Terwijl zij op de weg voortgaan, zegt een schriftgeleerde tot Jezus: „Leraar, ik zal u volgen, waarheen gij ook gaat.”

„De vossen hebben holen en de vogels des hemels roestplaatsen,” antwoordt Jezus, „maar de Zoon des mensen heeft geen plaats om zijn hoofd neer te leggen.” Jezus legt uit dat de schriftgeleerde ontberingen zal ondervinden als hij Zijn volgeling wordt. En de onuitgesproken gedachte schijnt te zijn dat de schriftgeleerde te trots is om deze levenswijze te volgen.

Tot een andere man zegt Jezus: „Wees mijn volgeling.”

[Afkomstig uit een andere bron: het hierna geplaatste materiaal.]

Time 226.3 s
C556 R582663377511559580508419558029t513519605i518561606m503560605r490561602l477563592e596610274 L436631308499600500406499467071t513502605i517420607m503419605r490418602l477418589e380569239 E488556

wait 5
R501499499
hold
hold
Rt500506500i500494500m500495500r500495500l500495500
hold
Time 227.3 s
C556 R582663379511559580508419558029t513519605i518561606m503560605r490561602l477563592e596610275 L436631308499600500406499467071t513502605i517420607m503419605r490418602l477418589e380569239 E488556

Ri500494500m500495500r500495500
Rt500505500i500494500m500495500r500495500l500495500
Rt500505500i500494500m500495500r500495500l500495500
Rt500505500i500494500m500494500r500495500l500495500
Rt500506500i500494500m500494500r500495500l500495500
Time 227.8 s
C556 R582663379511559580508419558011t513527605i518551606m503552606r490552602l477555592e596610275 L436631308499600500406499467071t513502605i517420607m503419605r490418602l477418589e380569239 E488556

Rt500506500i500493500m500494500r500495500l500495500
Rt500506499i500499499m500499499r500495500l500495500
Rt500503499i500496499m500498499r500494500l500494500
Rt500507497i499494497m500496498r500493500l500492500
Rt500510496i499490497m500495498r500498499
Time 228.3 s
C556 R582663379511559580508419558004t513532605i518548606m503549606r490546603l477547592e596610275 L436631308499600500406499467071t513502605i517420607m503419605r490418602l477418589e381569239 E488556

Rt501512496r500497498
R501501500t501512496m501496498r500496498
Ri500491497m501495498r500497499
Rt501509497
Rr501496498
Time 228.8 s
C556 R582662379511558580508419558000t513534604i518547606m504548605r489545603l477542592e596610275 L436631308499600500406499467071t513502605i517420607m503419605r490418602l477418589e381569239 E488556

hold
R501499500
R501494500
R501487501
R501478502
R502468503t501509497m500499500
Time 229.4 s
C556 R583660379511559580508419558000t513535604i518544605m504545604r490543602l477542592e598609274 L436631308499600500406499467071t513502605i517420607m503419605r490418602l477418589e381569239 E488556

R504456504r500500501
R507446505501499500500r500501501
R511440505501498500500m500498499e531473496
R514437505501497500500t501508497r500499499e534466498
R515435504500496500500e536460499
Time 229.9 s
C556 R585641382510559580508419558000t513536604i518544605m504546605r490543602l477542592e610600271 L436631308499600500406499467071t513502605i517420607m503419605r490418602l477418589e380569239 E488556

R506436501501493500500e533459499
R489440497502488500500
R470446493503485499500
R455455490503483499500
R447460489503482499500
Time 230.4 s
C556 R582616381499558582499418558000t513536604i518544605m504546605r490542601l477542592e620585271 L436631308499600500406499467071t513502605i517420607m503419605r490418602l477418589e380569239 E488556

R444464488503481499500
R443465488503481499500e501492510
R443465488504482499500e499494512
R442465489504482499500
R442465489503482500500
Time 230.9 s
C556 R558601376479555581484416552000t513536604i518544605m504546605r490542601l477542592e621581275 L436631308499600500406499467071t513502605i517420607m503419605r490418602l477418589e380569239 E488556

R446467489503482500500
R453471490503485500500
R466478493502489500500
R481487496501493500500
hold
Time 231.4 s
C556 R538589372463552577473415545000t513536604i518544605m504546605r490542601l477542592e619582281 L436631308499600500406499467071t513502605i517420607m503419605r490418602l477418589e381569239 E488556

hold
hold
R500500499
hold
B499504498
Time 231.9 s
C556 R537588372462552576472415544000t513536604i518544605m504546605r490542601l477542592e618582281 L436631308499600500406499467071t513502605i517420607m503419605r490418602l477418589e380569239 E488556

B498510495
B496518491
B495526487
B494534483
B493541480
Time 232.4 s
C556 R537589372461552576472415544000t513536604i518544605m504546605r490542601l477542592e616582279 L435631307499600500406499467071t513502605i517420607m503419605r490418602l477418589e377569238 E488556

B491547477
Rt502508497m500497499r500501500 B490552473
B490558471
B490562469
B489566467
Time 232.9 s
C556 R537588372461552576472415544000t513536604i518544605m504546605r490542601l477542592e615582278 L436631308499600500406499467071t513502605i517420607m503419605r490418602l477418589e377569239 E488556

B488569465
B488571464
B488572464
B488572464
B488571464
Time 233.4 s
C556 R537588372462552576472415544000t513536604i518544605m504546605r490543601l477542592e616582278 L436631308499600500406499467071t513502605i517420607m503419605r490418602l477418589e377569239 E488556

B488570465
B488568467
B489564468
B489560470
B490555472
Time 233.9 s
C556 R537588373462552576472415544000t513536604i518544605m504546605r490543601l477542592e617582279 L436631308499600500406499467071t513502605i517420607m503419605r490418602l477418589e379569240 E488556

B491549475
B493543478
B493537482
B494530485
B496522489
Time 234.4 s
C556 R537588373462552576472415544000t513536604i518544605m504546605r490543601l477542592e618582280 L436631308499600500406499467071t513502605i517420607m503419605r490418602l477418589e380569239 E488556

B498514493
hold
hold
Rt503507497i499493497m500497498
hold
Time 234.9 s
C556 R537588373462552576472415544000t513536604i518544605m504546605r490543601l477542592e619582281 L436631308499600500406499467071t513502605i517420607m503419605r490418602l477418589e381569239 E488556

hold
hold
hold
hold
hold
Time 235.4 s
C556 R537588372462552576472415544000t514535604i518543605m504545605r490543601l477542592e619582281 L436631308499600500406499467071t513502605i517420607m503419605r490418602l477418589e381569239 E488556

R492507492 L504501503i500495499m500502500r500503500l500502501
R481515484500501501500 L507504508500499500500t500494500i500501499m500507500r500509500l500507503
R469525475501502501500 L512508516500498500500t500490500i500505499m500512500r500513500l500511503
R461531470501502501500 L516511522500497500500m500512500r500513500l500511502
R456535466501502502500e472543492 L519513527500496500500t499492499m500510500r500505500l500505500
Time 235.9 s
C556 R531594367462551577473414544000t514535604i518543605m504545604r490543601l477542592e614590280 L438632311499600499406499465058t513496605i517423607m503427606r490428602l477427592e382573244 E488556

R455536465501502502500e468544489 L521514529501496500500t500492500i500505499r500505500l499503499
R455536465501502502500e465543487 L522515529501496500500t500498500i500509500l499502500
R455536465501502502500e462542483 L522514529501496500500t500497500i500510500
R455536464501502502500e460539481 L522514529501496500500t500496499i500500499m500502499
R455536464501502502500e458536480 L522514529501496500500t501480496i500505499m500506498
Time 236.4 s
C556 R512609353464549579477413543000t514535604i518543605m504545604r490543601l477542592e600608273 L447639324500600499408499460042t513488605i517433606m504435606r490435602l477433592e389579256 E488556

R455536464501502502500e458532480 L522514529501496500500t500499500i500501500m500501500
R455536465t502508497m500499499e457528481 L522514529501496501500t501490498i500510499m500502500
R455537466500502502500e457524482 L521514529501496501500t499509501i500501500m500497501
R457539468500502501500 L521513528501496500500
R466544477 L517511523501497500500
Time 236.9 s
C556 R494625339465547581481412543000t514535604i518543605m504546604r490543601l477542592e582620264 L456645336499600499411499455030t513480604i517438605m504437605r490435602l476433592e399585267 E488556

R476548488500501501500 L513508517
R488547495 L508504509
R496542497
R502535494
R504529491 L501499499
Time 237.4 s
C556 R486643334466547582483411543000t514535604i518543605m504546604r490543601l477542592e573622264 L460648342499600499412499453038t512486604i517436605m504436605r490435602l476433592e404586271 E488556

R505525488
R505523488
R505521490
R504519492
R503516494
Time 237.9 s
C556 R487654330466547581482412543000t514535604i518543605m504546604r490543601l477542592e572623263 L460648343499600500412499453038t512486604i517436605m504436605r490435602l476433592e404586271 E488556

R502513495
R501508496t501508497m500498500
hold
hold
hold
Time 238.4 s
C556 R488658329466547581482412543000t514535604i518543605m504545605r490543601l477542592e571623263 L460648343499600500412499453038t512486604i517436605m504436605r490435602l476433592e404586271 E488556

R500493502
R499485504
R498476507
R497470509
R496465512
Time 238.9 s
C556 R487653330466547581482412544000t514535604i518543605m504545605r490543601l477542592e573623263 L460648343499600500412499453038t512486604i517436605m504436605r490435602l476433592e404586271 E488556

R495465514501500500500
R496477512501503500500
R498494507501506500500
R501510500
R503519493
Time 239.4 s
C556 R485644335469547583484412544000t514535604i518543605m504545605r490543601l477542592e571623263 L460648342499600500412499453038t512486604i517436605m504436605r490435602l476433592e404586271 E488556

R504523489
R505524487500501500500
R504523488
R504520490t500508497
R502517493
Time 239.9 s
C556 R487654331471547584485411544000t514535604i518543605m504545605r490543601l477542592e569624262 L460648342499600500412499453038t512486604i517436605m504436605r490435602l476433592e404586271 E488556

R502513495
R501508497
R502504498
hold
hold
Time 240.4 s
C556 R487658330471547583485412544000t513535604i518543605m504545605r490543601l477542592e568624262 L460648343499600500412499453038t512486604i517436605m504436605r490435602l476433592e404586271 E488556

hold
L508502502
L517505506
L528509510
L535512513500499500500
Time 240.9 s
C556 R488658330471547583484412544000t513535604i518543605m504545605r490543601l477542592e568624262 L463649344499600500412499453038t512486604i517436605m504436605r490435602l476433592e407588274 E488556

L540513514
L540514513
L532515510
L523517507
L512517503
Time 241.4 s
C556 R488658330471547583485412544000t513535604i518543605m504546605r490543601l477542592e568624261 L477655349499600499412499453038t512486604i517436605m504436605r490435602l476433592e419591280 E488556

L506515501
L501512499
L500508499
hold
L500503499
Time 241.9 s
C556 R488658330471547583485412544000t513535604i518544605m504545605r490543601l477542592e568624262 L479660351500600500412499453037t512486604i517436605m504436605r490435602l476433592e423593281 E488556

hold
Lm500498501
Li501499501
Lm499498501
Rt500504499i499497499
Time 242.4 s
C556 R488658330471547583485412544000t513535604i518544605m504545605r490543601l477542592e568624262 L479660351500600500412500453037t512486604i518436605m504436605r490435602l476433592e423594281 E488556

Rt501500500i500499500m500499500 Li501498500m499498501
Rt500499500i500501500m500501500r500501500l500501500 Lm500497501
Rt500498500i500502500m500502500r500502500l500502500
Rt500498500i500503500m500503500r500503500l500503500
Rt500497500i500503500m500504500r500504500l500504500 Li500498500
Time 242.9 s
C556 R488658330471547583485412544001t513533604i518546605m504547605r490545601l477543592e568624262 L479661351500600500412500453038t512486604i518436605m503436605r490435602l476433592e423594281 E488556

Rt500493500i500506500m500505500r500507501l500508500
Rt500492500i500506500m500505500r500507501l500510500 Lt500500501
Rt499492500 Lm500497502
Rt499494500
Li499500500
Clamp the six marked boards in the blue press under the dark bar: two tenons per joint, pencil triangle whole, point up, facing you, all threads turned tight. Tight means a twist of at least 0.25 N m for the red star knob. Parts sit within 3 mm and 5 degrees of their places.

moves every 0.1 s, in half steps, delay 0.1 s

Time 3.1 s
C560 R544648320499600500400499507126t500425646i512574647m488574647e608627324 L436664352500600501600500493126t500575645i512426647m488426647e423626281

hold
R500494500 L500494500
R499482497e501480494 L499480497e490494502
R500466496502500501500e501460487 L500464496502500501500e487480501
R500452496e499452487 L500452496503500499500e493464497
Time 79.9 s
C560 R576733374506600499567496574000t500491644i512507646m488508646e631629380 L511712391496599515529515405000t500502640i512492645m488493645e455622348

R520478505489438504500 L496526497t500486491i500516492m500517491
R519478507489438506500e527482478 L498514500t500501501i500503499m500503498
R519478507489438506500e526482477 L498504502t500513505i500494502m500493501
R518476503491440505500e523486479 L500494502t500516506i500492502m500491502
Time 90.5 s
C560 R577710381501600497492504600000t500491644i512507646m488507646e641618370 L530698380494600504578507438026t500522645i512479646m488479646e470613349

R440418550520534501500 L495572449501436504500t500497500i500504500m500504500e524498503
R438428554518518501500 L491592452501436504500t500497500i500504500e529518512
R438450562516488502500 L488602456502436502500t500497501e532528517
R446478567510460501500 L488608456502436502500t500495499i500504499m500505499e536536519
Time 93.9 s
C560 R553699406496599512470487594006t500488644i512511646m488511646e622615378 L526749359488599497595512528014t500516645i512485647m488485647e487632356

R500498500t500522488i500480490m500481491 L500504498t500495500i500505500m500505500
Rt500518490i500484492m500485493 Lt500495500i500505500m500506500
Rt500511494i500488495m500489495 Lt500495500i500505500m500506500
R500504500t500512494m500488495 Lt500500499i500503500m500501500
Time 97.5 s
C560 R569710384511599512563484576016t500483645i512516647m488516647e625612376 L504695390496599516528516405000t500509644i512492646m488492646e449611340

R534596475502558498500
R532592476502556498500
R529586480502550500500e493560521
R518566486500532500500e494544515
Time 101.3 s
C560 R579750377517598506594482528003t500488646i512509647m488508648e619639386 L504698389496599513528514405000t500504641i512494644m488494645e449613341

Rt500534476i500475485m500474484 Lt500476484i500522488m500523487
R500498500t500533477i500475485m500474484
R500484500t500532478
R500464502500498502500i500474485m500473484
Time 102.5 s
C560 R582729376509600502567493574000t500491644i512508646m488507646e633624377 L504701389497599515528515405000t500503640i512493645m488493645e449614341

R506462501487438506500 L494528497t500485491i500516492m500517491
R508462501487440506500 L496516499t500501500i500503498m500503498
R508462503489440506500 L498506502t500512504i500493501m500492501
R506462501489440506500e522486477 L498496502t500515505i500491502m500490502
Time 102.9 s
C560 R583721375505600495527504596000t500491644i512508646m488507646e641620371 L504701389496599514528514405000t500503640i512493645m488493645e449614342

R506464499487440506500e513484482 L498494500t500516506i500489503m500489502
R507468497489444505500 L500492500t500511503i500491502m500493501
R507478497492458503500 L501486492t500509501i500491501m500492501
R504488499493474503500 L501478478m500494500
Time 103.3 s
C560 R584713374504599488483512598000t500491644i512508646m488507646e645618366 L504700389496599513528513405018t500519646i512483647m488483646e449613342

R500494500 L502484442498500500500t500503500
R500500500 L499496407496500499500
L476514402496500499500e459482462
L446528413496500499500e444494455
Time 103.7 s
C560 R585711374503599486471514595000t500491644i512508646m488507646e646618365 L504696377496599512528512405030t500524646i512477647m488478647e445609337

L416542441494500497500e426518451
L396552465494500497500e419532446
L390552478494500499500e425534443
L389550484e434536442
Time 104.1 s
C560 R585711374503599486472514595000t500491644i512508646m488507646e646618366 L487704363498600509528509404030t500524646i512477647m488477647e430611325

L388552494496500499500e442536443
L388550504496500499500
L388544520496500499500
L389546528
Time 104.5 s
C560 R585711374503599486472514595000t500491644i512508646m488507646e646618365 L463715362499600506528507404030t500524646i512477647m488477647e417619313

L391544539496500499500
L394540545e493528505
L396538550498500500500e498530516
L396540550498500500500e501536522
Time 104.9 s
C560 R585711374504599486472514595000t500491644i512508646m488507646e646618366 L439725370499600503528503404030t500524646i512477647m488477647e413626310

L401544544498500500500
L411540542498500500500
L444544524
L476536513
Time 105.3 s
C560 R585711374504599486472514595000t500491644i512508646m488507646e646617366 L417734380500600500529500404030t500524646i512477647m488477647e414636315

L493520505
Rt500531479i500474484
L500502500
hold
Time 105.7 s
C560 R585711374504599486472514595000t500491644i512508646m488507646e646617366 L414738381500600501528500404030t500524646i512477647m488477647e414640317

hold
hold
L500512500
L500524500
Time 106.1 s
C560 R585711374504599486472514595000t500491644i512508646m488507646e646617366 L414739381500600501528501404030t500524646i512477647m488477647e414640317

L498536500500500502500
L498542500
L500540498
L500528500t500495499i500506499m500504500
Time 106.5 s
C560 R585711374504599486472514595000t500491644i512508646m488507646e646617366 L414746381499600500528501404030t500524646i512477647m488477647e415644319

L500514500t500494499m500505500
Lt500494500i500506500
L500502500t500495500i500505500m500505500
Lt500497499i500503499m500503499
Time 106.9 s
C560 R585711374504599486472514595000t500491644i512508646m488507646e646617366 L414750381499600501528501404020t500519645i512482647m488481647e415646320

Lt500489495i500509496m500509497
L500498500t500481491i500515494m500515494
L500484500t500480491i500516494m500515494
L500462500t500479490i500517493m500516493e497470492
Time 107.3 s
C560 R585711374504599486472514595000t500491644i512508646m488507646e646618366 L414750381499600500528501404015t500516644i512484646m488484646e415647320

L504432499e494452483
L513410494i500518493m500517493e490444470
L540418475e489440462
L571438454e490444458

„Sta mij toe eerst heen te gaan en mijn vader te begraven”, antwoordt de man.

„Laat de doden hun doden begraven,” antwoordt Jezus, „maar gij, ga heen en maak alom het koninkrijk Gods bekend.” De vader van de man was kennelijk nog niet gestorven, want in dat geval zou het zeer onwaarschijnlijk zijn dat zijn zoon hier naar Jezus luisterde. De zoon vraagt klaarblijkelijk of hem de tijd vergund mag worden de dood van zijn vader af te wachten. Hij is niet bereid Gods koninkrijk de eerste plaats in zijn leven toe te kennen.

Terwijl zij op de weg naar Jeruzalem voortgaan, zegt een andere man tot Jezus: „Ik zal u volgen, Heer, maar sta mij toe eerst afscheid te nemen van mijn huisgenoten.”

Als antwoord zegt Jezus: „Niemand die zijn hand aan de ploeg heeft geslagen en ziet naar de dingen die achter hem liggen, is goed geschikt voor het koninkrijk Gods.” Degenen die Jezus’ discipelen willen zijn, moeten hun ogen op de Koninkrijksdienst gericht hebben. Net als een vore naar alle waarschijnlijkheid scheef zal gaan lopen als de ploeger niet recht vooruit blijft kijken, kan een ieder die naar dit oude samenstel van dingen terugkijkt, gemakkelijk struikelen en van de weg af raken die naar het eeuwige leven leidt. Johannes 7:2-10; Lukas 9:51-62; Matthéüs 8:19-22.

▪ Wie zijn Jezus’ broers, en hoe denken zij over hem?

▪ Waarom zijn de Samaritanen zo onheus, en wat willen Jakobus en Johannes doen?

▪ Welke drie gesprekken voert Jezus onderweg, en hoe beklemtoont hij de noodzaak van dienst die met zelfopoffering gepaard gaat?